Secrets Left to Post: 03 pages, 064 secrets from Secret Submission Post #460.
Secrets Not Posted: [ 0 - broken links ], [ 0 - not!secrets ], [ 0 - not!fandom ], [ 0 - too big ], [ 0 - repeat ].
Current Secret Submissions Post: here.
Suggestions, comments, and concerns should go here.
skeletal_history: (Default)

Re: One cross-fandom announcement you'd like to make

[personal profile] skeletal_history 2015-10-25 10:11 pm (UTC)(link)
This is my announcement:

Characters aren't real people, they do not have a subconscious mind, and as such, they do not have secret motives that explain their OOC behavior. Unless it's explicitly addressed in the text of the show, if a character is behaving OOC, then it's a problem with show's production team (writers, actors, directors, etc.), not some deliberate choice the character made in-text.

So, there's no need to spend hours and hours fighting fellow fans on why Character M did this or that. 99.9999% of the time, it was a behind-the-scenes mistake of some kind. It's not at all unheard of for two consecutive episodes to be written at the same time by different writers, who (by error or by design) do not communicate what they are writing to each other. It's not at all unheard of for writers, who are writing to a strict deadline, to cut some character corners in order to make the main plot of the episode come together.

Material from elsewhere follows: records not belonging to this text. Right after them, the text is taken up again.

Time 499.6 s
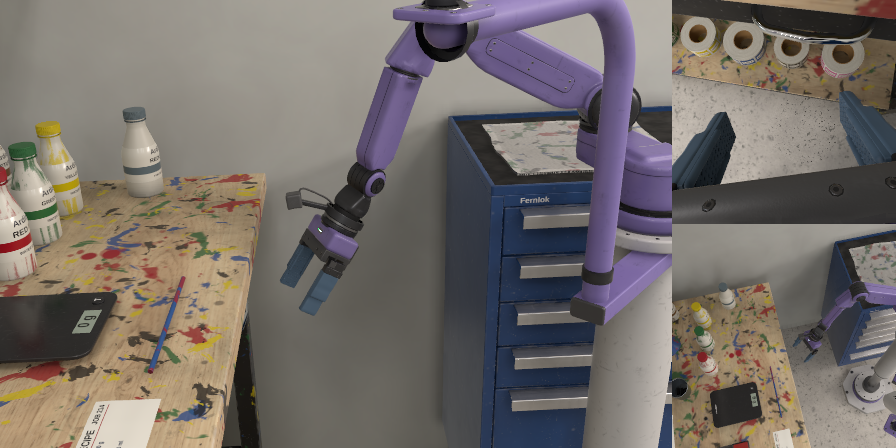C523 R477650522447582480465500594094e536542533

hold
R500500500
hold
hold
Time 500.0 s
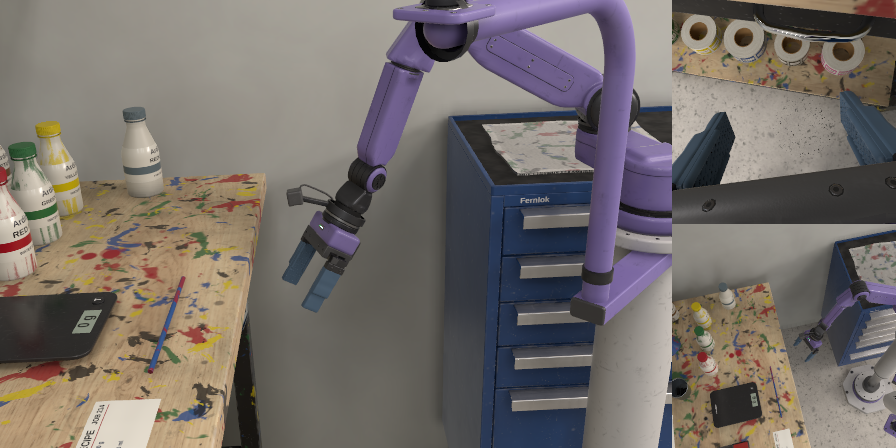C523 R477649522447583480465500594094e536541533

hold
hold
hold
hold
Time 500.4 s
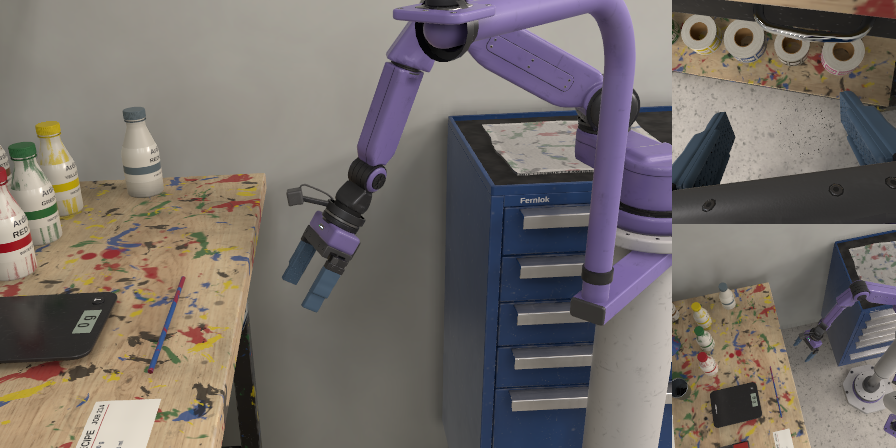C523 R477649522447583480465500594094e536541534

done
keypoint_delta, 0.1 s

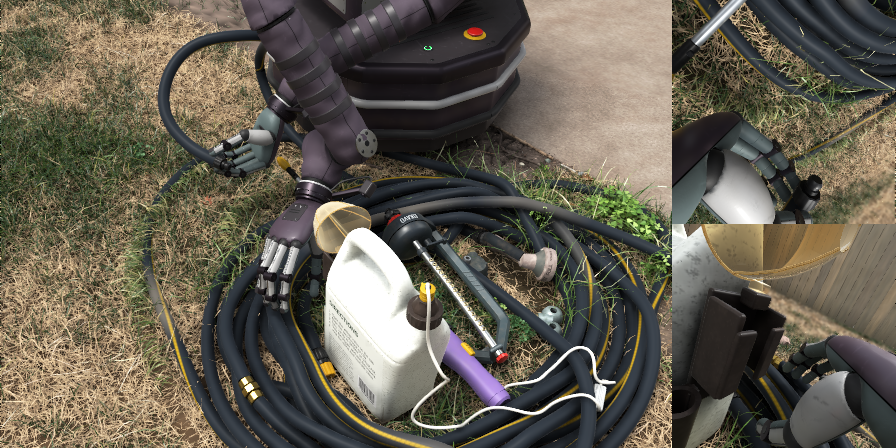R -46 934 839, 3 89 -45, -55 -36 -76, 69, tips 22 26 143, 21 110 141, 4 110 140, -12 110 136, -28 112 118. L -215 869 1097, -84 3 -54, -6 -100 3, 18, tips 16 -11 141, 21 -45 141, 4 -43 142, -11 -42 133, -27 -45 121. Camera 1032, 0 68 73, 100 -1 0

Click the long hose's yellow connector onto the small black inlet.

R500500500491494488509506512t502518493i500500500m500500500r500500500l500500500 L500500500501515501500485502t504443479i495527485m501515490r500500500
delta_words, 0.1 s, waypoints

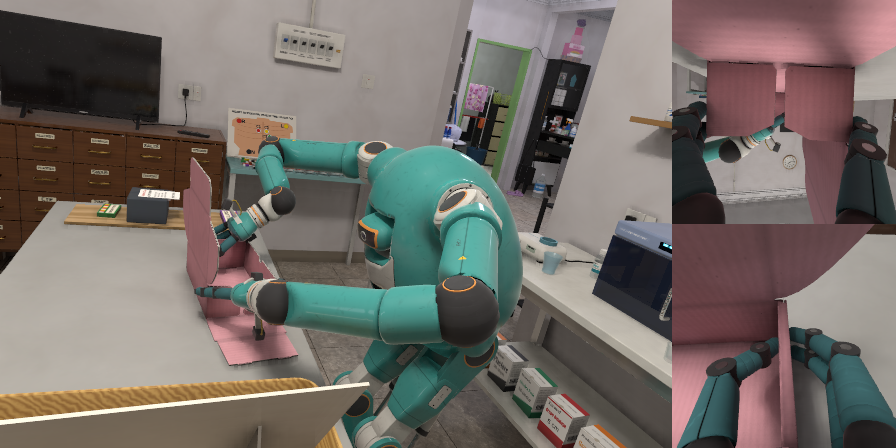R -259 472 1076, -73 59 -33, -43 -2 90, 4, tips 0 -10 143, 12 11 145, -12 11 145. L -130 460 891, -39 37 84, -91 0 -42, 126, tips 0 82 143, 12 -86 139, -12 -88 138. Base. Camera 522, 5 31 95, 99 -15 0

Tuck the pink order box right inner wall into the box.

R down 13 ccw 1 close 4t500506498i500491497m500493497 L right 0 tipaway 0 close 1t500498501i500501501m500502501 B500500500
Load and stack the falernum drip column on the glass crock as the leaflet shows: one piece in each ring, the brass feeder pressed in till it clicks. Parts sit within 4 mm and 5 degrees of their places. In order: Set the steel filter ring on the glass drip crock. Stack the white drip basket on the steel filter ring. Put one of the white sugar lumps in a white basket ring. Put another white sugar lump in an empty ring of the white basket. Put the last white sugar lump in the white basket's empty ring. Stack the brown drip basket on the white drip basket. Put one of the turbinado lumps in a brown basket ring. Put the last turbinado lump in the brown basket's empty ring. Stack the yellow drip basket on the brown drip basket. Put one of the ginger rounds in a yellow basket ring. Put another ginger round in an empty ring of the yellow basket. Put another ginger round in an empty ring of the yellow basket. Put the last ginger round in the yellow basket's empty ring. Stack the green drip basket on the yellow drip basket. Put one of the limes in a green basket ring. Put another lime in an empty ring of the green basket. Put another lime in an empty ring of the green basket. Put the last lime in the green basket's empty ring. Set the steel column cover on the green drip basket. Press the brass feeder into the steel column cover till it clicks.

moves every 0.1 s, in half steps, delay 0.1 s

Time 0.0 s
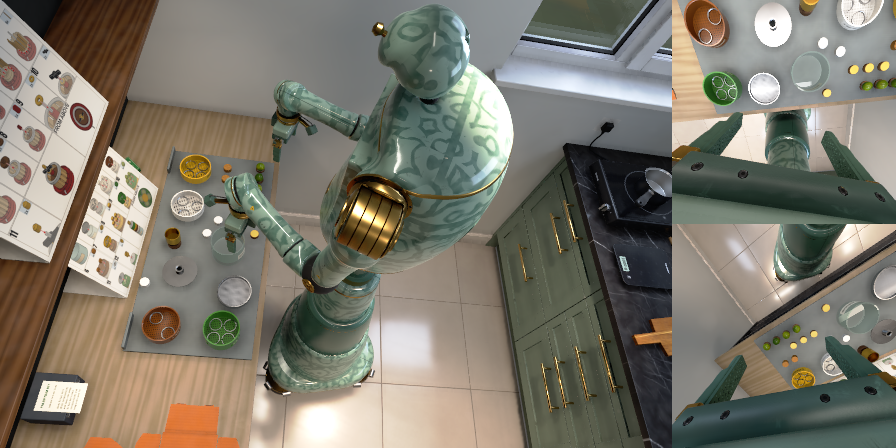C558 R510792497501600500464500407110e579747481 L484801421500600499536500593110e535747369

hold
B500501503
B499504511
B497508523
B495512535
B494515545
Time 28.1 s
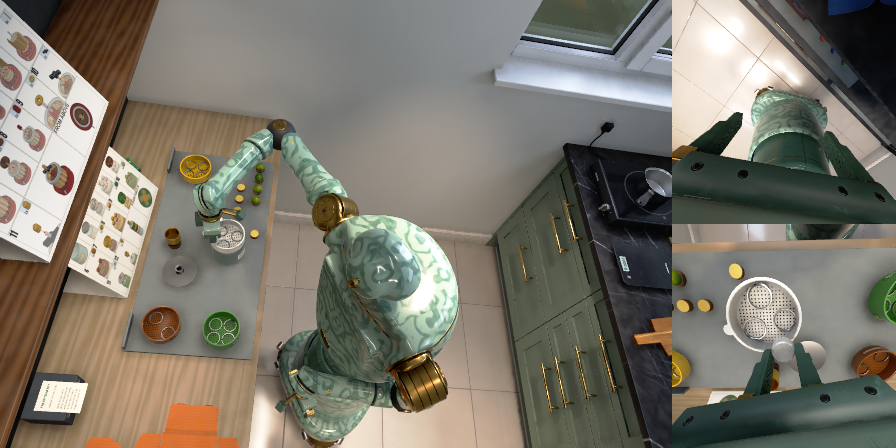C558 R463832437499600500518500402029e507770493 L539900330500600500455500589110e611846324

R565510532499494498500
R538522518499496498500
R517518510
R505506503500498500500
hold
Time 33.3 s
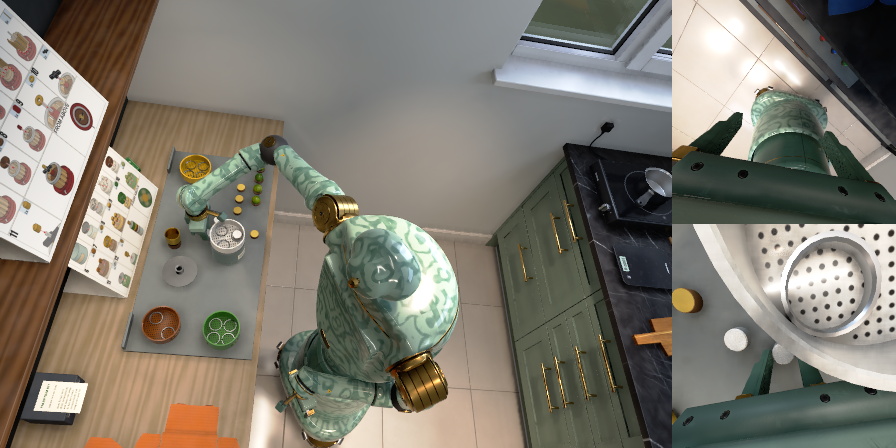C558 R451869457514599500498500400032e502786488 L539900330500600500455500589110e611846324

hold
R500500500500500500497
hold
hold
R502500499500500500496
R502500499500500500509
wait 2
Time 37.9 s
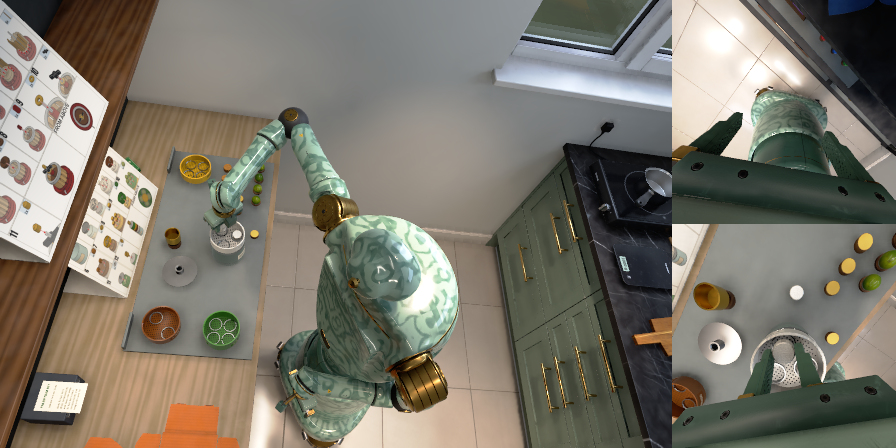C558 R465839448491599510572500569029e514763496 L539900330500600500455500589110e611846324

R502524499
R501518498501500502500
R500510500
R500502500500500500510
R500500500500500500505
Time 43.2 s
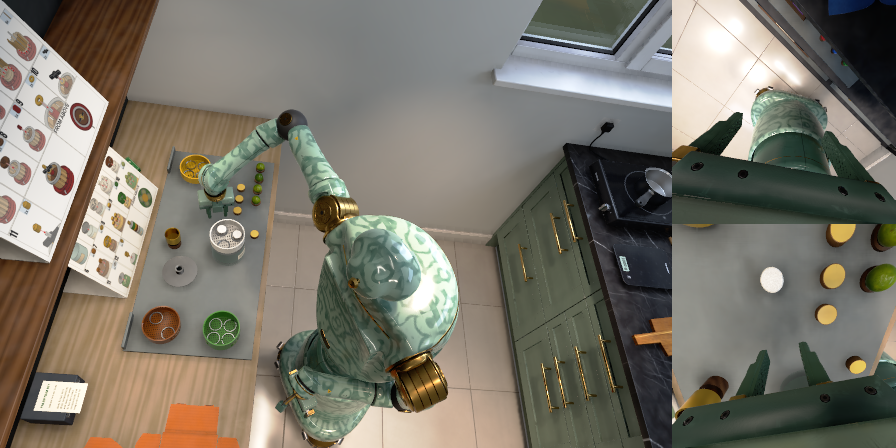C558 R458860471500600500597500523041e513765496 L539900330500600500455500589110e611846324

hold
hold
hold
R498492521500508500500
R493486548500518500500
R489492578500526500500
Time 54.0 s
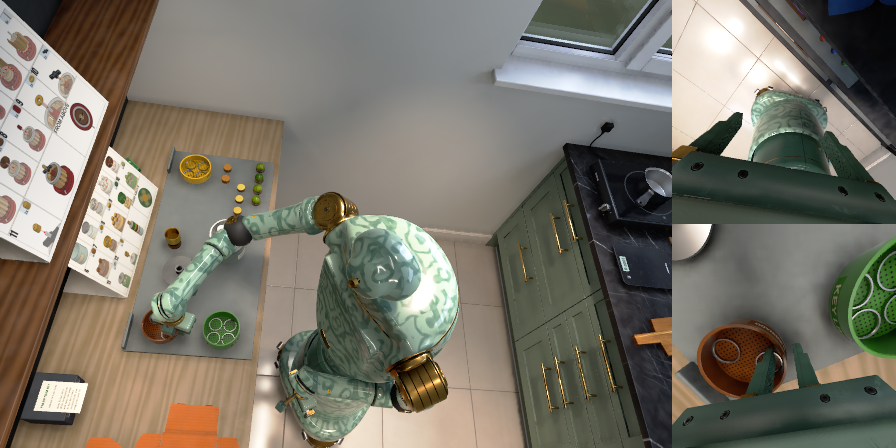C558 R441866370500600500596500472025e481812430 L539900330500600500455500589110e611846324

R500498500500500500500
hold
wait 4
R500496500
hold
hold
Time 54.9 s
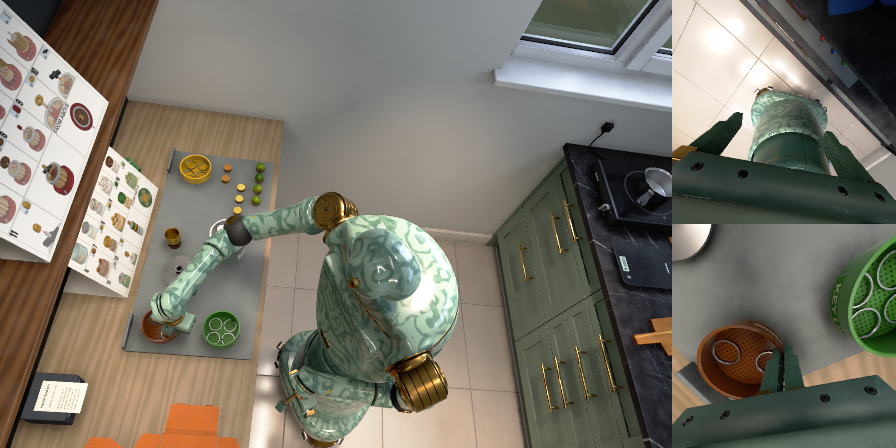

FOR EXAMPLE (spoilers for late season 4 Battlestar Galactica ahead)....... The Chief. Everything we have ever known about the Chief has taught us that he bleeds his heart and soul into the ship. We see an episode toward the end of season 4 that is All About the Chief and his connection to the ship. And then a few episodes later, he votes to abandon the ship.

If you were on TWOP at the time, you might remember the essays people churned out to explain what secret reasons the Chief could have had for doing this. But there were no secret reasons!! The reason the Chief voted to abandon the ship was because the writers wrote that in the script, because they needed there to be a tie between the Final Five's decision to abandon or stay with the ship, and the big drama of the episode was in which way Tigh was going to vote--with Ellen or against Ellen. The Chief, as a man in-text, didn't factor into this at all--he only mattered out-of-text as a means for the writers to set up the episode's tie for Tigh to break (ugh puns).

But, sure, by all means, spend weeks arguing about why the Chief would abandon his ship like he was a real live boy!
kitelovesyou: butterfly scales (Default)

Re: One cross-fandom announcement you'd like to make

[personal profile] kitelovesyou 2015-10-25 10:27 pm (UTC)(link)
I think people want to stretch that suspension of disbelief out as part of their fannish investment, and death of the author and all, but sometimes it's stretched so thin it just can't be all that much fun, especially when there's wankorama.